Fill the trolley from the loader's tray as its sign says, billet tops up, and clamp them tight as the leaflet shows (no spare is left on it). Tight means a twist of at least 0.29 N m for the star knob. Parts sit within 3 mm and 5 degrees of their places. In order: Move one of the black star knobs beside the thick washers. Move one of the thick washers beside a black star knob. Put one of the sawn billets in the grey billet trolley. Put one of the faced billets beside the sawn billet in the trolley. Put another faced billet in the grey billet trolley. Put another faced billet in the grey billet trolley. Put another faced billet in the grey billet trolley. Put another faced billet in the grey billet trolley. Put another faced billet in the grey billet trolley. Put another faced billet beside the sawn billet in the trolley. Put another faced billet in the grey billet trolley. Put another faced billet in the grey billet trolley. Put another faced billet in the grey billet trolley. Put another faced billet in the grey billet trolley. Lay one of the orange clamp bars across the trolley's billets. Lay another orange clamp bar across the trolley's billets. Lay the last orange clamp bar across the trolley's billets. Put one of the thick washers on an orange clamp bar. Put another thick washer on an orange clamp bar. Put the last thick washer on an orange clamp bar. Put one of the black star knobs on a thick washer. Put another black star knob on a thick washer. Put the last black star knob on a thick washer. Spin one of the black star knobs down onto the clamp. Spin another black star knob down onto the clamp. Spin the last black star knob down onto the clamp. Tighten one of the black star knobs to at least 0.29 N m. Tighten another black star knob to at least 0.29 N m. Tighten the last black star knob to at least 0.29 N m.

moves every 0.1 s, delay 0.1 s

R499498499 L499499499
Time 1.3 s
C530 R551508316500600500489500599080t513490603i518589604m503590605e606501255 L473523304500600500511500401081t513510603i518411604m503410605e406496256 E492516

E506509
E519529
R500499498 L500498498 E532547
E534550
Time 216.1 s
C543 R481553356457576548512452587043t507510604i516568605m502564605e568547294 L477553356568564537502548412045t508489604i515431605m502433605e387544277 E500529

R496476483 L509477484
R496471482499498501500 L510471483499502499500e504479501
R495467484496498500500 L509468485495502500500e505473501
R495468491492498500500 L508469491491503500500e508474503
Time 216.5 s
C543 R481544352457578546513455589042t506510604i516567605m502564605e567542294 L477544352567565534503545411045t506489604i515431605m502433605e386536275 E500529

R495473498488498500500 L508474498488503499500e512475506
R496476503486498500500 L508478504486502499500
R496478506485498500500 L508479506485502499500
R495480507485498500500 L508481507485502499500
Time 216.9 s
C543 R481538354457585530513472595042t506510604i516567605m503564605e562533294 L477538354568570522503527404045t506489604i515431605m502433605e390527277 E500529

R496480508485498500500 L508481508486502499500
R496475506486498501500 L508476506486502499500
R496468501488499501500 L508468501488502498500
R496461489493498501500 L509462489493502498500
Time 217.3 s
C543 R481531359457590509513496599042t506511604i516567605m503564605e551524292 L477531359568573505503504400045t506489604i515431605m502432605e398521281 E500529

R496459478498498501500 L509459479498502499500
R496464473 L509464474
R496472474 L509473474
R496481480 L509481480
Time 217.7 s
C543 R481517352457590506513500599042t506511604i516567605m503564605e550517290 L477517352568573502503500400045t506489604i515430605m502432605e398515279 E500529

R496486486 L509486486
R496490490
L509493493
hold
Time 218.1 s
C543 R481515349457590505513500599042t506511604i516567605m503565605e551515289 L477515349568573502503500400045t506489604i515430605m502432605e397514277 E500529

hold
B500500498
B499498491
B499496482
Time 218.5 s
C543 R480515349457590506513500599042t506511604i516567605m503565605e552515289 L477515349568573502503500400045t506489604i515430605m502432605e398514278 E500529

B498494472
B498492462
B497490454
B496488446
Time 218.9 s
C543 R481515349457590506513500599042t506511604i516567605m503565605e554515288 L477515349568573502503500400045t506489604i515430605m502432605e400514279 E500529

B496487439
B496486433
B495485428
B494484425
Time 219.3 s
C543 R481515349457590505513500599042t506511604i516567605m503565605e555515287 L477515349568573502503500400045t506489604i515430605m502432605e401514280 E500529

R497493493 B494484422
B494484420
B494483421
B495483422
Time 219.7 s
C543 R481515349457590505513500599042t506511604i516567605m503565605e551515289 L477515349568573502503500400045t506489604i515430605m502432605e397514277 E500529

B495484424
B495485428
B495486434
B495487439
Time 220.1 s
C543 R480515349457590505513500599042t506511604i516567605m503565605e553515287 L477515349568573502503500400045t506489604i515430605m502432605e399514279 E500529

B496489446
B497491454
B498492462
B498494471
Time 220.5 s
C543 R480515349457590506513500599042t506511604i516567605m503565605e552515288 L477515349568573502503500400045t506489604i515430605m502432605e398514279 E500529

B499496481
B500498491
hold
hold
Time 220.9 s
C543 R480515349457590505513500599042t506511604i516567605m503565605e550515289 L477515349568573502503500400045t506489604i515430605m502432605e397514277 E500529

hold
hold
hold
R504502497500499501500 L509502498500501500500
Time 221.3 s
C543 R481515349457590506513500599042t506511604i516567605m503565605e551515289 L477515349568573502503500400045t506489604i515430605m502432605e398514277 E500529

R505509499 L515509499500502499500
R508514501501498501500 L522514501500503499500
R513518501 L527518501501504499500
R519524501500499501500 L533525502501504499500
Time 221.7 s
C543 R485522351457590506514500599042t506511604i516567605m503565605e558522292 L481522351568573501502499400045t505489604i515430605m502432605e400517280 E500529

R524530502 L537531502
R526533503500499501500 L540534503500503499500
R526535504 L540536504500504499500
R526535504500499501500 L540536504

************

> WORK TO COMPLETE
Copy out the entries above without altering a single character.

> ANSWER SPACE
Fill the trolley from the loader's tray as its sign says, billet tops up, and clamp them tight as the leaflet shows (no spare is left on it). Tight means a twist of at least 0.29 N m for the star knob. Parts sit within 3 mm and 5 degrees of their places. In order: Move one of the black star knobs beside the thick washers. Move one of the thick washers beside a black star knob. Put one of the sawn billets in the grey billet trolley. Put one of the faced billets beside the sawn billet in the trolley. Put another faced billet in the grey billet trolley. Put another faced billet in the grey billet trolley. Put another faced billet in the grey billet trolley. Put another faced billet in the grey billet trolley. Put another faced billet in the grey billet trolley. Put another faced billet beside the sawn billet in the trolley. Put another faced billet in the grey billet trolley. Put another faced billet in the grey billet trolley. Put another faced billet in the grey billet trolley. Put another faced billet in the grey billet trolley. Lay one of the orange clamp bars across the trolley's billets. Lay another orange clamp bar across the trolley's billets. Lay the last orange clamp bar across the trolley's billets. Put one of the thick washers on an orange clamp bar. Put another thick washer on an orange clamp bar. Put the last thick washer on an orange clamp bar. Put one of the black star knobs on a thick washer. Put another black star knob on a thick washer. Put the last black star knob on a thick washer. Spin one of the black star knobs down onto the clamp. Spin another black star knob down onto the clamp. Spin the last black star knob down onto the clamp. Tighten one of the black star knobs to at least 0.29 N m. Tighten another black star knob to at least 0.29 N m. Tighten the last black star knob to at least 0.29 N m.

moves every 0.1 s, delay 0.1 s

R499498499 L499499499
Time 1.3 s
C530 R551508316500600500489500599080t513490603i518589604m503590605e606501255 L473523304500600500511500401081t513510603i518411604m503410605e406496256 E492516

E506509
E519529
R500499498 L500498498 E532547
E534550
Time 216.1 s
C543 R481553356457576548512452587043t507510604i516568605m502564605e568547294 L477553356568564537502548412045t508489604i515431605m502433605e387544277 E500529

R496476483 L509477484
R496471482499498501500 L510471483499502499500e504479501
R495467484496498500500 L509468485495502500500e505473501
R495468491492498500500 L508469491491503500500e508474503
Time 216.5 s
C543 R481544352457578546513455589042t506510604i516567605m502564605e567542294 L477544352567565534503545411045t506489604i515431605m502433605e386536275 E500529

R495473498488498500500 L508474498488503499500e512475506
R496476503486498500500 L508478504486502499500
R496478506485498500500 L508479506485502499500
R495480507485498500500 L508481507485502499500
Time 216.9 s
C543 R481538354457585530513472595042t506510604i516567605m503564605e562533294 L477538354568570522503527404045t506489604i515431605m502433605e390527277 E500529

R496480508485498500500 L508481508486502499500
R496475506486498501500 L508476506486502499500
R496468501488499501500 L508468501488502498500
R496461489493498501500 L509462489493502498500
Time 217.3 s
C543 R481531359457590509513496599042t506511604i516567605m503564605e551524292 L477531359568573505503504400045t506489604i515431605m502432605e398521281 E500529

R496459478498498501500 L509459479498502499500
R496464473 L509464474
R496472474 L509473474
R496481480 L509481480
Time 217.7 s
C543 R481517352457590506513500599042t506511604i516567605m503564605e550517290 L477517352568573502503500400045t506489604i515430605m502432605e398515279 E500529

R496486486 L509486486
R496490490
L509493493
hold
Time 218.1 s
C543 R481515349457590505513500599042t506511604i516567605m503565605e551515289 L477515349568573502503500400045t506489604i515430605m502432605e397514277 E500529

hold
B500500498
B499498491
B499496482
Time 218.5 s
C543 R480515349457590506513500599042t506511604i516567605m503565605e552515289 L477515349568573502503500400045t506489604i515430605m502432605e398514278 E500529

B498494472
B498492462
B497490454
B496488446
Time 218.9 s
C543 R481515349457590506513500599042t506511604i516567605m503565605e554515288 L477515349568573502503500400045t506489604i515430605m502432605e400514279 E500529

B496487439
B496486433
B495485428
B494484425
Time 219.3 s
C543 R481515349457590505513500599042t506511604i516567605m503565605e555515287 L477515349568573502503500400045t506489604i515430605m502432605e401514280 E500529

R497493493 B494484422
B494484420
B494483421
B495483422
Time 219.7 s
C543 R481515349457590505513500599042t506511604i516567605m503565605e551515289 L477515349568573502503500400045t506489604i515430605m502432605e397514277 E500529

B495484424
B495485428
B495486434
B495487439
Time 220.1 s
C543 R480515349457590505513500599042t506511604i516567605m503565605e553515287 L477515349568573502503500400045t506489604i515430605m502432605e399514279 E500529

B496489446
B497491454
B498492462
B498494471
Time 220.5 s
C543 R480515349457590506513500599042t506511604i516567605m503565605e552515288 L477515349568573502503500400045t506489604i515430605m502432605e398514279 E500529

B499496481
B500498491
hold
hold
Time 220.9 s
C543 R480515349457590505513500599042t506511604i516567605m503565605e550515289 L477515349568573502503500400045t506489604i515430605m502432605e397514277 E500529

hold
hold
hold
R504502497500499501500 L509502498500501500500
Time 221.3 s
C543 R481515349457590506513500599042t506511604i516567605m503565605e551515289 L477515349568573502503500400045t506489604i515430605m502432605e398514277 E500529

R505509499 L515509499500502499500
R508514501501498501500 L522514501500503499500
R513518501 L527518501501504499500
R519524501500499501500 L533525502501504499500
Time 221.7 s
C543 R485522351457590506514500599042t506511604i516567605m503565605e558522292 L481522351568573501502499400045t505489604i515430605m502432605e400517280 E500529

R524530502 L537531502
R526533503500499501500 L540534503500503499500
R526535504 L540536504500504499500
R526535504500499501500 L540536504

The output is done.